How to build an MCP server
Expose a system to AI agents through a [Model Context Protocol](/mcp) server — with tools an agent can actually use well, credentials it cannot leak, and logging that tells you what it did.
Before you start
- A target system with an API or library you can call, and a credential scoped for the access you intend to expose
- A development machine with Python or Node.js — the two SDKs with the deepest support
- An MCP client to test against (Claude Desktop, Claude Code, Cursor, or VS Code all speak the protocol)
Steps
- 1
Decide what the server exposes — as verbs, not endpoints
List the five to ten things an agent should be able to do with your system, phrased as actions: search_invoices, create_ticket, get_customer. Resist mirroring your REST API one-to-one — an agent choosing between forty thinly-described endpoints performs worse than one choosing between eight purposeful tools, and every tool you expose is permission surface you now own.

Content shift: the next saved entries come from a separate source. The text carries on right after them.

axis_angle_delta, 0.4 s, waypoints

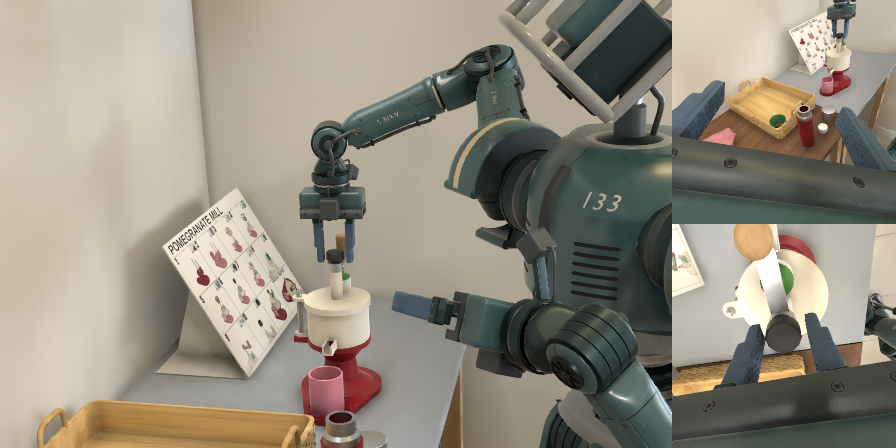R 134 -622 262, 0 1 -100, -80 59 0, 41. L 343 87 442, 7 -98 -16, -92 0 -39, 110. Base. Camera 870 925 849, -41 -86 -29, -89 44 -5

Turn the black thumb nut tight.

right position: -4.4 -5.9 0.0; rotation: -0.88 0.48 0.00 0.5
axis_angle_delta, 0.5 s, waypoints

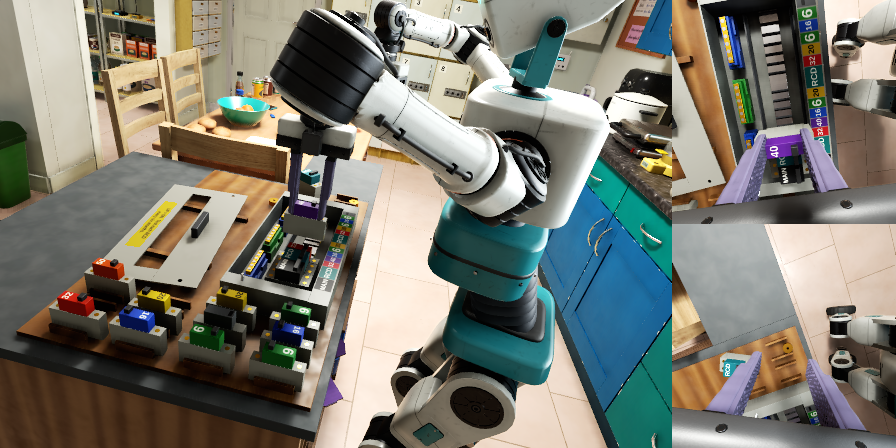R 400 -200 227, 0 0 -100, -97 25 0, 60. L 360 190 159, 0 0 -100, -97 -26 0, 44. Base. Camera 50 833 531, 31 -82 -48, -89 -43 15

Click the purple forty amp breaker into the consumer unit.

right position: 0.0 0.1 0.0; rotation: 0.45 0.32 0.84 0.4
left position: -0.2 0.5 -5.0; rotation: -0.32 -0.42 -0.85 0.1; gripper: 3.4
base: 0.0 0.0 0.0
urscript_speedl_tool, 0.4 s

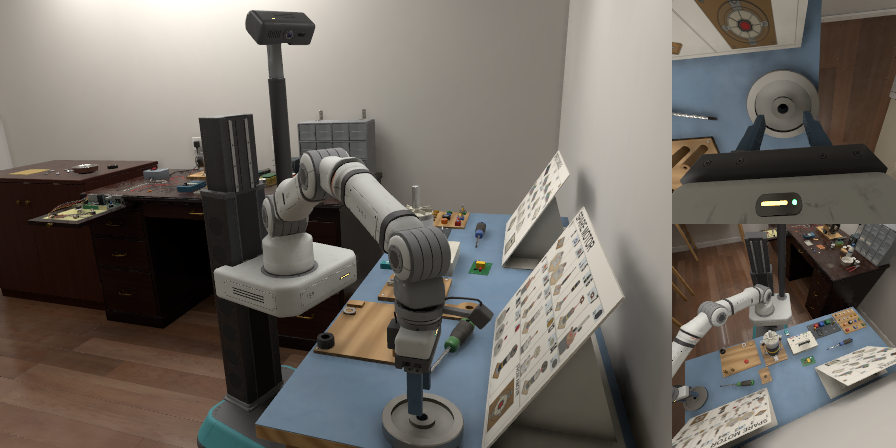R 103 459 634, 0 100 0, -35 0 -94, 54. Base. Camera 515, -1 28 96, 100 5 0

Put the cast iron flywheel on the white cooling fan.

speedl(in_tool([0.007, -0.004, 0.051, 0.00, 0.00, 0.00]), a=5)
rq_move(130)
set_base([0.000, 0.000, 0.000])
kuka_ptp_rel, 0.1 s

Start with reads; add writes once the reads behave.
- 2
Scaffold with an official SDK
Use the official Python or TypeScript SDK rather than implementing the protocol by hand — the specification at modelcontextprotocol.io covers the wire format, but the SDKs handle sessions, capability negotiation, and transport so your code is mostly tool definitions. A minimal server is a few dozen lines: define tools, give each a name, description, and input schema, and register handlers.
- 3
Write tool descriptions as the interface they are
The model reads your tool names, descriptions, and parameter schemas to decide what to call and how — they are an API contract with a non-deterministic consumer. State what each tool does, when to use it, and what it returns; constrain parameters with enums and formats rather than prose; and say what the tool must NOT be used for when misuse is plausible. A vague description is a bug that manifests as the agent calling the wrong tool.
- 4
Keep credentials on the server side
The server holds the credential for the target system; the client and the model never see it. Scope that credential to exactly what the tools do — a read-only server gets a read-only key. If the server will act on behalf of different users, resolve the user's own authorisation per session instead of wielding one god-token for everyone; the audit trail downstream should distinguish who the agent was working for.
- 5
Choose the transport for where it will run
stdio runs the server as a local child process of the client — right for personal and development use, and the default most examples assume. Streamable HTTP makes it a network service multiple agents can reach — which is the moment it needs real authentication (OAuth is the spec's answer), TLS, and the threat model of any other exposed service. Build local-first, but decide before anyone else depends on it which deployment you are actually supporting.
- 6
Test with a real client, then try to break it
Wire the server into an MCP client and watch an agent use it on real tasks — the MCP Inspector tool lets you exercise tools directly when you need to isolate behaviour. Then probe the failure modes: malformed parameters, gigantic results, the model calling tools in an order you did not anticipate. How the server fails matters as much as how it works; an error message that explains itself gets corrected by the agent, a stack trace gets retried forever.
- 7
Log every invocation and register the server
Record each tool call — which tool, which parameters, which session, what was returned — because your server is now part of an agent's audit story and will be asked questions during someone else's incident. Then register it wherever your organisation tracks agent infrastructure: owner, target system, credential scope, deployment. An MCP server nobody knows about is shadow infrastructure with a credential inside.
Common pitfalls
- Mirroring the API instead of designing tools. Forty endpoint-shaped tools maximise both the agent's confusion and your permission surface; the work is in choosing the eight that matter.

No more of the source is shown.